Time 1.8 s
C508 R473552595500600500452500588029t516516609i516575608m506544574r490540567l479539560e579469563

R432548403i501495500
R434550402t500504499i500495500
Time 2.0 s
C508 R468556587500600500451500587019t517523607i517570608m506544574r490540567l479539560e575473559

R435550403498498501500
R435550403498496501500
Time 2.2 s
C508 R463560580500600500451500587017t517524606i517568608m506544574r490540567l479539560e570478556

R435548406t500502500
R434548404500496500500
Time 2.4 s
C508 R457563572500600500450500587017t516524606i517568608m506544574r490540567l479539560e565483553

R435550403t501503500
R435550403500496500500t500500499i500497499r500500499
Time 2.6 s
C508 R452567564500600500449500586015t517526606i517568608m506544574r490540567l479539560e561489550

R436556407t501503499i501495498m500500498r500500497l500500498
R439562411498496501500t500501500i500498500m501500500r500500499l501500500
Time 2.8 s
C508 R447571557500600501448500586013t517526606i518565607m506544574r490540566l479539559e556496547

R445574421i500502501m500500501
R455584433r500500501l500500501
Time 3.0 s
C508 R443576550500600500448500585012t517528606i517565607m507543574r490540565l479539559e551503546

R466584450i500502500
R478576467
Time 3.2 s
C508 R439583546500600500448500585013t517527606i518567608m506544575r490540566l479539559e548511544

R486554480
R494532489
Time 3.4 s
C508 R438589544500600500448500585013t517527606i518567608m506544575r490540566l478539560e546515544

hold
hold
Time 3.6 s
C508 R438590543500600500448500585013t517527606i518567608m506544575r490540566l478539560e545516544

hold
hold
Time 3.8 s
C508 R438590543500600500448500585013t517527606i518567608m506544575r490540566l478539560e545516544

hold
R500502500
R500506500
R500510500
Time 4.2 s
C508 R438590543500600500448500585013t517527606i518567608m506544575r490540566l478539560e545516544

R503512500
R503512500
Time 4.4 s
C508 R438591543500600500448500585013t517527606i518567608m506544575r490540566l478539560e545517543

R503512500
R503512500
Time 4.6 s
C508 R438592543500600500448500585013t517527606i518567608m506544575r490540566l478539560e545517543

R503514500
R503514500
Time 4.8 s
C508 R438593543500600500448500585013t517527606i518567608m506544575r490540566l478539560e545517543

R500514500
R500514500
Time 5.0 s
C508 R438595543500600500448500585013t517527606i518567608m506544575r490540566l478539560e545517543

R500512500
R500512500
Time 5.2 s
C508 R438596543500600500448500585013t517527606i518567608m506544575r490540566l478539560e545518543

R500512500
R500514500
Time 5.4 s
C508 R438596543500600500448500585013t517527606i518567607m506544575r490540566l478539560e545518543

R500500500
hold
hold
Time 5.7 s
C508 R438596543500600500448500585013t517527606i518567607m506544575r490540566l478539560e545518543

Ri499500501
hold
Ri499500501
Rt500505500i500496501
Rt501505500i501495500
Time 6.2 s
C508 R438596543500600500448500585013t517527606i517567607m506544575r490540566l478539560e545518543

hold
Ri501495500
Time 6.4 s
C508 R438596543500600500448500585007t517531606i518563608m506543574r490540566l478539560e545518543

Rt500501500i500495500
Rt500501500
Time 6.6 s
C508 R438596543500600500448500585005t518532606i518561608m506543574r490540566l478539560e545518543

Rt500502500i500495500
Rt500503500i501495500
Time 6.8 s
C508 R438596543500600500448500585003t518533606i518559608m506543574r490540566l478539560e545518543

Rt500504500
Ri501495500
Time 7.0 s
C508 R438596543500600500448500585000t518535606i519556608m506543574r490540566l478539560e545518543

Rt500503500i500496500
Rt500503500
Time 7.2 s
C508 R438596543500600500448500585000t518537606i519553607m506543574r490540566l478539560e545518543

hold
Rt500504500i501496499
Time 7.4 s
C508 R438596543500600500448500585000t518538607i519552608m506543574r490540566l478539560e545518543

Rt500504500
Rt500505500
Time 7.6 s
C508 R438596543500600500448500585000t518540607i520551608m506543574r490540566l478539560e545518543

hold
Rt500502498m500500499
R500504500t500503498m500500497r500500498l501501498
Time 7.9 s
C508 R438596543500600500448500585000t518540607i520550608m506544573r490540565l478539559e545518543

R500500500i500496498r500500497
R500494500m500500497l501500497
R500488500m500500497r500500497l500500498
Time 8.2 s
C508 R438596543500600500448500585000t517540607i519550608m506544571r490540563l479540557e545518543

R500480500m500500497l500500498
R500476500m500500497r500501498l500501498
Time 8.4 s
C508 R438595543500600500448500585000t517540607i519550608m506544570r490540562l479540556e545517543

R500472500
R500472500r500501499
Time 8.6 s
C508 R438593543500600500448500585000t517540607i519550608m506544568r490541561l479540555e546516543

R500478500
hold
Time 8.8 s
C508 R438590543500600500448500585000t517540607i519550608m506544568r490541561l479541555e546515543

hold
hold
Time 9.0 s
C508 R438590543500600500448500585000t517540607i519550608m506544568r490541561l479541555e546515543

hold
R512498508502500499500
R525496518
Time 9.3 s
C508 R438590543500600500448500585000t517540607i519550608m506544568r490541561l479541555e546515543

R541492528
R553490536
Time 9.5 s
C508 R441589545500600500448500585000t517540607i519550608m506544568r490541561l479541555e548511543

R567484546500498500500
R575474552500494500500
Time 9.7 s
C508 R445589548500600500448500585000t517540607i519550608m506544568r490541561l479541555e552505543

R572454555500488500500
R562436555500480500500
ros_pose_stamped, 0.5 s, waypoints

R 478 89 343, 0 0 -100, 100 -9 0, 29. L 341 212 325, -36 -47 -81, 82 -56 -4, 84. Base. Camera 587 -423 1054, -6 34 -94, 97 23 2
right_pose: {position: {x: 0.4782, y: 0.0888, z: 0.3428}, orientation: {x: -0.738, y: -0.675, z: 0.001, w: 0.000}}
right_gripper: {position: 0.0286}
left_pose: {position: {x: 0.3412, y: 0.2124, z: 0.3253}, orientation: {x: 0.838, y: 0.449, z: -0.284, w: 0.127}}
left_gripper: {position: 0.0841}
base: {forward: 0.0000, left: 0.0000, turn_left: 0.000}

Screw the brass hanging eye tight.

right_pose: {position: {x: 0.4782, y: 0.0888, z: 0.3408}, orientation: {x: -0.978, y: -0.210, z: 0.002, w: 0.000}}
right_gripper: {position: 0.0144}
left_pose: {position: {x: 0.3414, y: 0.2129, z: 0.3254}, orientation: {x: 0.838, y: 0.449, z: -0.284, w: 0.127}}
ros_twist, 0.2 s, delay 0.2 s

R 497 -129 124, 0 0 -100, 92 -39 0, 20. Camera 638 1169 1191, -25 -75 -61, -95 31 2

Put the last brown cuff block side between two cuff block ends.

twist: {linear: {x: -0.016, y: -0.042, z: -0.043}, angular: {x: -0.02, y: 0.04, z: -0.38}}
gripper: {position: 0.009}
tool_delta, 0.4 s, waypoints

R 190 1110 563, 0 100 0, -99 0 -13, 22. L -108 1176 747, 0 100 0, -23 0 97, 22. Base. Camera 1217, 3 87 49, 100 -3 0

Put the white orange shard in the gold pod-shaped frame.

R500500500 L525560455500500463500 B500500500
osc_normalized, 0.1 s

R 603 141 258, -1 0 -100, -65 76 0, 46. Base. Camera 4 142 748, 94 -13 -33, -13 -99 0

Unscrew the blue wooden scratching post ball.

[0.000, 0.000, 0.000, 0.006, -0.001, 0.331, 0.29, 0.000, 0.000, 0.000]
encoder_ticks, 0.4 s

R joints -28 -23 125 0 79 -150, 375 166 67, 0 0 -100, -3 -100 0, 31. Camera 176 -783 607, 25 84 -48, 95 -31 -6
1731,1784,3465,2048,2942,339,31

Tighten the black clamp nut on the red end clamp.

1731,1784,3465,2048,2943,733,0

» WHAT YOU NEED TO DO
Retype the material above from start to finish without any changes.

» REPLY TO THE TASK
Time 1.8 s
C508 R473552595500600500452500588029t516516609i516575608m506544574r490540567l479539560e579469563

R432548403i501495500
R434550402t500504499i500495500
Time 2.0 s
C508 R468556587500600500451500587019t517523607i517570608m506544574r490540567l479539560e575473559

R435550403498498501500
R435550403498496501500
Time 2.2 s
C508 R463560580500600500451500587017t517524606i517568608m506544574r490540567l479539560e570478556

R435548406t500502500
R434548404500496500500
Time 2.4 s
C508 R457563572500600500450500587017t516524606i517568608m506544574r490540567l479539560e565483553

R435550403t501503500
R435550403500496500500t500500499i500497499r500500499
Time 2.6 s
C508 R452567564500600500449500586015t517526606i517568608m506544574r490540567l479539560e561489550

R436556407t501503499i501495498m500500498r500500497l500500498
R439562411498496501500t500501500i500498500m501500500r500500499l501500500
Time 2.8 s
C508 R447571557500600501448500586013t517526606i518565607m506544574r490540566l479539559e556496547

R445574421i500502501m500500501
R455584433r500500501l500500501
Time 3.0 s
C508 R443576550500600500448500585012t517528606i517565607m507543574r490540565l479539559e551503546

R466584450i500502500
R478576467
Time 3.2 s
C508 R439583546500600500448500585013t517527606i518567608m506544575r490540566l479539559e548511544

R486554480
R494532489
Time 3.4 s
C508 R438589544500600500448500585013t517527606i518567608m506544575r490540566l478539560e546515544

hold
hold
Time 3.6 s
C508 R438590543500600500448500585013t517527606i518567608m506544575r490540566l478539560e545516544

hold
hold
Time 3.8 s
C508 R438590543500600500448500585013t517527606i518567608m506544575r490540566l478539560e545516544

hold
R500502500
R500506500
R500510500
Time 4.2 s
C508 R438590543500600500448500585013t517527606i518567608m506544575r490540566l478539560e545516544

R503512500
R503512500
Time 4.4 s
C508 R438591543500600500448500585013t517527606i518567608m506544575r490540566l478539560e545517543

R503512500
R503512500
Time 4.6 s
C508 R438592543500600500448500585013t517527606i518567608m506544575r490540566l478539560e545517543

R503514500
R503514500
Time 4.8 s
C508 R438593543500600500448500585013t517527606i518567608m506544575r490540566l478539560e545517543

R500514500
R500514500
Time 5.0 s
C508 R438595543500600500448500585013t517527606i518567608m506544575r490540566l478539560e545517543

R500512500
R500512500
Time 5.2 s
C508 R438596543500600500448500585013t517527606i518567608m506544575r490540566l478539560e545518543

R500512500
R500514500
Time 5.4 s
C508 R438596543500600500448500585013t517527606i518567607m506544575r490540566l478539560e545518543

R500500500
hold
hold
Time 5.7 s
C508 R438596543500600500448500585013t517527606i518567607m506544575r490540566l478539560e545518543

Ri499500501
hold
Ri499500501
Rt500505500i500496501
Rt501505500i501495500
Time 6.2 s
C508 R438596543500600500448500585013t517527606i517567607m506544575r490540566l478539560e545518543

hold
Ri501495500
Time 6.4 s
C508 R438596543500600500448500585007t517531606i518563608m506543574r490540566l478539560e545518543

Rt500501500i500495500
Rt500501500
Time 6.6 s
C508 R438596543500600500448500585005t518532606i518561608m506543574r490540566l478539560e545518543

Rt500502500i500495500
Rt500503500i501495500
Time 6.8 s
C508 R438596543500600500448500585003t518533606i518559608m506543574r490540566l478539560e545518543

Rt500504500
Ri501495500
Time 7.0 s
C508 R438596543500600500448500585000t518535606i519556608m506543574r490540566l478539560e545518543

Rt500503500i500496500
Rt500503500
Time 7.2 s
C508 R438596543500600500448500585000t518537606i519553607m506543574r490540566l478539560e545518543

hold
Rt500504500i501496499
Time 7.4 s
C508 R438596543500600500448500585000t518538607i519552608m506543574r490540566l478539560e545518543

Rt500504500
Rt500505500
Time 7.6 s
C508 R438596543500600500448500585000t518540607i520551608m506543574r490540566l478539560e545518543

hold
Rt500502498m500500499
R500504500t500503498m500500497r500500498l501501498
Time 7.9 s
C508 R438596543500600500448500585000t518540607i520550608m506544573r490540565l478539559e545518543

R500500500i500496498r500500497
R500494500m500500497l501500497
R500488500m500500497r500500497l500500498
Time 8.2 s
C508 R438596543500600500448500585000t517540607i519550608m506544571r490540563l479540557e545518543

R500480500m500500497l500500498
R500476500m500500497r500501498l500501498
Time 8.4 s
C508 R438595543500600500448500585000t517540607i519550608m506544570r490540562l479540556e545517543

R500472500
R500472500r500501499
Time 8.6 s
C508 R438593543500600500448500585000t517540607i519550608m506544568r490541561l479540555e546516543

R500478500
hold
Time 8.8 s
C508 R438590543500600500448500585000t517540607i519550608m506544568r490541561l479541555e546515543

hold
hold
Time 9.0 s
C508 R438590543500600500448500585000t517540607i519550608m506544568r490541561l479541555e546515543

hold
R512498508502500499500
R525496518
Time 9.3 s
C508 R438590543500600500448500585000t517540607i519550608m506544568r490541561l479541555e546515543

R541492528
R553490536
Time 9.5 s
C508 R441589545500600500448500585000t517540607i519550608m506544568r490541561l479541555e548511543

R567484546500498500500
R575474552500494500500
Time 9.7 s
C508 R445589548500600500448500585000t517540607i519550608m506544568r490541561l479541555e552505543

R572454555500488500500
R562436555500480500500
ros_pose_stamped, 0.5 s, waypoints

R 478 89 343, 0 0 -100, 100 -9 0, 29. L 341 212 325, -36 -47 -81, 82 -56 -4, 84. Base. Camera 587 -423 1054, -6 34 -94, 97 23 2
right_pose: {position: {x: 0.4782, y: 0.0888, z: 0.3428}, orientation: {x: -0.738, y: -0.675, z: 0.001, w: 0.000}}
right_gripper: {position: 0.0286}
left_pose: {position: {x: 0.3412, y: 0.2124, z: 0.3253}, orientation: {x: 0.838, y: 0.449, z: -0.284, w: 0.127}}
left_gripper: {position: 0.0841}
base: {forward: 0.0000, left: 0.0000, turn_left: 0.000}

Screw the brass hanging eye tight.

right_pose: {position: {x: 0.4782, y: 0.0888, z: 0.3408}, orientation: {x: -0.978, y: -0.210, z: 0.002, w: 0.000}}
right_gripper: {position: 0.0144}
left_pose: {position: {x: 0.3414, y: 0.2129, z: 0.3254}, orientation: {x: 0.838, y: 0.449, z: -0.284, w: 0.127}}
ros_twist, 0.2 s, delay 0.2 s

R 497 -129 124, 0 0 -100, 92 -39 0, 20. Camera 638 1169 1191, -25 -75 -61, -95 31 2

Put the last brown cuff block side between two cuff block ends.

twist: {linear: {x: -0.016, y: -0.042, z: -0.043}, angular: {x: -0.02, y: 0.04, z: -0.38}}
gripper: {position: 0.009}
tool_delta, 0.4 s, waypoints

R 190 1110 563, 0 100 0, -99 0 -13, 22. L -108 1176 747, 0 100 0, -23 0 97, 22. Base. Camera 1217, 3 87 49, 100 -3 0

Put the white orange shard in the gold pod-shaped frame.

R500500500 L525560455500500463500 B500500500
osc_normalized, 0.1 s

R 603 141 258, -1 0 -100, -65 76 0, 46. Base. Camera 4 142 748, 94 -13 -33, -13 -99 0

Unscrew the blue wooden scratching post ball.

[0.000, 0.000, 0.000, 0.006, -0.001, 0.331, 0.29, 0.000, 0.000, 0.000]
encoder_ticks, 0.4 s

R joints -28 -23 125 0 79 -150, 375 166 67, 0 0 -100, -3 -100 0, 31. Camera 176 -783 607, 25 84 -48, 95 -31 -6
1731,1784,3465,2048,2942,339,31

Tighten the black clamp nut on the red end clamp.

1731,1784,3465,2048,2943,733,0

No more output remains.